Given all the investment, the GenAI space is poised to continue at its recent pace well into 2024 and beyond.

 “By 2040, Frontier Technologies will be thousands of times more powerful than they are today, and many innovators are trying hard to create new, superior designs. For instance, Amazon’s R&D investment is greater than the total GDP of 40 countries,” Daniel Doll-Steinberg, Co-Founder and Partner of EdenBase, said.

At the same time, he said that innovative startups aim to leverage AI, blockchain, and other technologies to disrupt and automate entire industries and business processes.

“This is a global race with the highest stakes. Those who harness these technologies effectively will reap huge productivity gains and shape the trajectory of the 21st-century economy. New superpowers will be born.”

For the first time, he said that the playing field is levelling, opening an era in which the next wave of technological breakthroughs could as likely originate from rural India or Africa as from traditional powerhouses like California or London, heralding a new chapter of global innovation driven by accessibility.

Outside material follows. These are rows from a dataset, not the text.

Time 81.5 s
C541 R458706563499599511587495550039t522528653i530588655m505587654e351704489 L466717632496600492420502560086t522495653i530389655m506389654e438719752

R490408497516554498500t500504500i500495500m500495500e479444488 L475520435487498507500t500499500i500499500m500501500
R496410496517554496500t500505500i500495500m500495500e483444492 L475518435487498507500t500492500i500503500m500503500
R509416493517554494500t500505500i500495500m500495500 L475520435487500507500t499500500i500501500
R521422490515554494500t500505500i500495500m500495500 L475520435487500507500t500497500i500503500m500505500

The top three ecosystems have maintained their same positions from 2020, with Silicon Valley remaining at the top, followed by New York City and London tied for the second spot.

Tel Aviv has moved up one rank and is now tied with Los Angeles at fourth.

The top five accounted for a collective $4.4 trillion in ecosystem value, 54 per cent of the total of the Top 40 ecosystems while the remaining 35 ecosystems are collectively worth $4 trillion in ecosystem value.